Aku menyesap minumanku perlahan, menikmati aroma teh melati dingin yang mengalir dalam tenggorokanku. Aku menatap kosong ke arah layar komputer itu, pikiranku entah sedang bermain kemana. terlalu banyak hal yang kupikirkan. Kalau ia bisa bicara mungkin ia akan mengeluh dan memarahiku yang telah membiarkannya bekerja begitu keras. Aroma oli dan gas di luar sana tidak menggangguku sama sekali, bahkan suara bising mesin-mesin kendaraan tak dapat mengusikku.
Alunan lagu yang terdengar sayup menyertaiku berlari dalam pikiran-pikiranku, menemaninya bermain di alam bawah sadar. Lagi-lagi aku teringat kejadian pagi tadi. Kau meludah seolah aku ini sampah, kau memaki seolah aku tak berguna, kau melempar seolah aku ini hina.
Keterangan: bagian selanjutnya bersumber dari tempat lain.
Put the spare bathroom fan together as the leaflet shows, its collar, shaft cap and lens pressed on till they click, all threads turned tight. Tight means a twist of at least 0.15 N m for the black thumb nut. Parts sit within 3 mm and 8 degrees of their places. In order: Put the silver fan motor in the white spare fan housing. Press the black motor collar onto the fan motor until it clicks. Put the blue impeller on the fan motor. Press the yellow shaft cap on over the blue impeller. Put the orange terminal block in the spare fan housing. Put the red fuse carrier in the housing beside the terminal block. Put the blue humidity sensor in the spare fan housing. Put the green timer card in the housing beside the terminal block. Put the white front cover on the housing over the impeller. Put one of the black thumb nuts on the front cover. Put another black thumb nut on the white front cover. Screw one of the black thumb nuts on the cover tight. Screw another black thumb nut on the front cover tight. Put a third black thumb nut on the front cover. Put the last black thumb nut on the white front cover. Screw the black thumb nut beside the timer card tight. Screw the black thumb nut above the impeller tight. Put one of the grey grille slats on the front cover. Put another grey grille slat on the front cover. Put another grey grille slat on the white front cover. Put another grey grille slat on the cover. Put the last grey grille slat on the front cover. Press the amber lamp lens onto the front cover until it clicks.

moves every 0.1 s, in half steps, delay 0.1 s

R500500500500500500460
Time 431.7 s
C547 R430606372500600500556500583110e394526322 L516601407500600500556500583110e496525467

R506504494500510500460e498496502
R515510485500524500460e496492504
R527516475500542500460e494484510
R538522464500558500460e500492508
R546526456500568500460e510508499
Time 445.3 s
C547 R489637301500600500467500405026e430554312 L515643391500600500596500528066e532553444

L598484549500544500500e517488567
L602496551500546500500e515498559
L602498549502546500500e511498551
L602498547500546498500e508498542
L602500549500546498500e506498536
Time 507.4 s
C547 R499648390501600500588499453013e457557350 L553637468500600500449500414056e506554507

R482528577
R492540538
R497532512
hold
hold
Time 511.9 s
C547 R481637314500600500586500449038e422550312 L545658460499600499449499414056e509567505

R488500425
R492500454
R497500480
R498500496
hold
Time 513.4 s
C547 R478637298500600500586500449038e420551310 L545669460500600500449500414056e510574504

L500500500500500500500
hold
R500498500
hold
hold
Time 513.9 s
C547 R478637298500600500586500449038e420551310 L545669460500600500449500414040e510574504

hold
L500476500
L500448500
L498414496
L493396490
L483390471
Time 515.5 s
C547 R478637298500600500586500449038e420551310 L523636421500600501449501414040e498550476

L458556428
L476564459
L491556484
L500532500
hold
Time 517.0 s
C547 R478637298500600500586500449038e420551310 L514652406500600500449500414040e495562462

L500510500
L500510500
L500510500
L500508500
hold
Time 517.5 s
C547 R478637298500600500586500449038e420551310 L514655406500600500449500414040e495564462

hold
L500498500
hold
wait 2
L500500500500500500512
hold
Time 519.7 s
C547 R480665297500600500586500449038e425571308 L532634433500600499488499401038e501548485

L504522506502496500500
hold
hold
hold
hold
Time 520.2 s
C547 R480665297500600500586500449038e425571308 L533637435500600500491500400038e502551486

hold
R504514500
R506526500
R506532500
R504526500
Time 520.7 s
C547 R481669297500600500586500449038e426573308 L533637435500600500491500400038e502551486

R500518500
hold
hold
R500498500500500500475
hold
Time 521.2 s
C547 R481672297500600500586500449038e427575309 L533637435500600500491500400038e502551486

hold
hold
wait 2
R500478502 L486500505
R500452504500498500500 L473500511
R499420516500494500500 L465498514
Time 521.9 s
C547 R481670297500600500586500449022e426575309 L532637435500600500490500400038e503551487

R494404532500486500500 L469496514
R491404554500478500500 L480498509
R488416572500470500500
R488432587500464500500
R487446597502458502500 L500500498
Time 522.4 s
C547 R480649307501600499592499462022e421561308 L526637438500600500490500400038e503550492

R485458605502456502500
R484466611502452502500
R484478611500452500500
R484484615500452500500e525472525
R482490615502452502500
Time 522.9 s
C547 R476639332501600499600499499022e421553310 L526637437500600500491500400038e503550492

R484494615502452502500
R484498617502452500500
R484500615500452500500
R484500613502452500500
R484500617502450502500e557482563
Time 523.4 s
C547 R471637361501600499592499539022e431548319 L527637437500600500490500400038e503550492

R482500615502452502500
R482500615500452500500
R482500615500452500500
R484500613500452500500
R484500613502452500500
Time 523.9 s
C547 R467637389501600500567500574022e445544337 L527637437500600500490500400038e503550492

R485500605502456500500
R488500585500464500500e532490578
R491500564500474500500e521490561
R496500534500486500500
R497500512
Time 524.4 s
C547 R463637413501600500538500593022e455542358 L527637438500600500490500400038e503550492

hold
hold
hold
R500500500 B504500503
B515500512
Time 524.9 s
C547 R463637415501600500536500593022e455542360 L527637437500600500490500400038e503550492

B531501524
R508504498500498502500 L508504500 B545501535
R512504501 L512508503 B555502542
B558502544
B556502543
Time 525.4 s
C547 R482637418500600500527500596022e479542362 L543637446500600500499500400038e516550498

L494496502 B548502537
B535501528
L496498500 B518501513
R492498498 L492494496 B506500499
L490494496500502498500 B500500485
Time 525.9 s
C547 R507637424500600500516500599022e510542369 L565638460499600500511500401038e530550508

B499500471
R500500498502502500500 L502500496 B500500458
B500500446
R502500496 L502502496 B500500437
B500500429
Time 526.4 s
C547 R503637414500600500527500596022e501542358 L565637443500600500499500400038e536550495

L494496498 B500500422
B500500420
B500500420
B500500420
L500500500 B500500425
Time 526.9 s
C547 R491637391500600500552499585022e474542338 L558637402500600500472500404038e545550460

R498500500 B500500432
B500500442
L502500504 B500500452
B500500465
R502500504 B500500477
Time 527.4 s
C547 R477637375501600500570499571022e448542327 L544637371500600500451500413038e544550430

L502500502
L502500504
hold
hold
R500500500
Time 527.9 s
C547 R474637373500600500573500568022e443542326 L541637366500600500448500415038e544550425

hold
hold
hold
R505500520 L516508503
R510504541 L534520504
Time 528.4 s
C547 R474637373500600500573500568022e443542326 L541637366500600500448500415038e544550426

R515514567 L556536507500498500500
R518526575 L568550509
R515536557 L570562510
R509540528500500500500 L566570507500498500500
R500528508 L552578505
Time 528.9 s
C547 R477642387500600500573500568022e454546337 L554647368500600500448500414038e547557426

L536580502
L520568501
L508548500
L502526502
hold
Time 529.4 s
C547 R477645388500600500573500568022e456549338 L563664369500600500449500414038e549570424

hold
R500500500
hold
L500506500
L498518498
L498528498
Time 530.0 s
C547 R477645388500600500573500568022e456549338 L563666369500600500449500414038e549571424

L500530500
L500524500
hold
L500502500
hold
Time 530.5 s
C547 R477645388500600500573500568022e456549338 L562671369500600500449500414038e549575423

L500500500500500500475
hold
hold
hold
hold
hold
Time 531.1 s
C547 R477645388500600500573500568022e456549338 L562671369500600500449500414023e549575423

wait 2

Tapi aku ingat lagi bagaimana aku meminta maaf karena aku yang salah, karena aku melawan. Aku bersalah bahkan hanya karena aku mencoba membela diriku sendiri. Dunia yang serasa tak adil.
Aku kembali menenggelamkan pikiran-pikiran konyolku yang ingin berontak. Aku mencoba berfokus pada aroma teh melati ini. Mencoba pergi dari ingatan pagi tadi.
" Mbak, ini motornya sudah selesai diservis" seorang teknisi menghampiriku perlahan sambil membawa secarik kertas nota yang harus kubayar.
" Oh, ya. Terima kasih, sebentar lagi saya ke kasir" kataku seraya mengambil kertas nota itu dan menyimpannya dalam kantongku.
Aku merapikan laptopku yang terbuka, mengemasnya dan memasukkannya ke dalam tas. Berat rasanya meninggalkan tempat ini. Bukan karena aku suka bau oli atau suara bising ini. Aku hanya ingin menyendiri, tanpa ada yang kenal aku, tenggelam dalam pikiran-pikiranku sendiri, menjadi orang yang aku ingin, yang aku suka...
Pergi ke kasir dan membayar nota tadi tidak memerlukan waktu yang lama. Setelah itu aku mengambil motorku, menghidupkannya perlahan dan melajukannya menuju jalan pulang. Aku belum ingin pulang, aku ingin berjalan-jalan sejenak, menghilangkan segala penat yang membebani kepalaku. Seandainya pagi ini tak ada, seandainya aku pergi lebih cepat, atau seandainya tadi aku diam. Terlalu banyak penyesalan namun takkan mengubah apapun. Aku menghela napas perlahan, mengingat kejadian setelah itu, satu senyuman, satu kecupan permohonan maaf. Ya, itu sudah cukup mengobati semuanya. Aku sudah terbiasa dengan konjungtur ini, aku sudah bisa menebak tiap akhir dari sebuah kejadian yang kualami.
Aku harus bahagia dengan semuanya kan?
Aku melaju menuju salah satu gang perumahan dan berhenti pada satu rumah. Disambut dengan gonggongan anjing di depan rumah itu, dengan ekornya yang bergoyang. Kubunyikan bel perlahan, seorang wanita keluar dan membukakan pintu, tak lupa dengan senyum hangat yang selalu menghiasi wajahnya. Ah, senyuman yang selalu membuatku ingin menangis, bukan karena sedih, bukan karena marah. Tapi karena aku belum dapat membanggakannya.
"Ia dimana bu?" tanyaku.
"sudah tidur, ayo masuk. Makanlah dulu" katanya
Aku melepas helmku dan memasuki ruang tidur ibuku. Seorang pria hampir paruh baya sedang tertidur dengan bocah kecil yang kukenal. Lagi-lagi aku tersenyum. Aku disini saja dulu, nanti malam baru pulang, adil kan?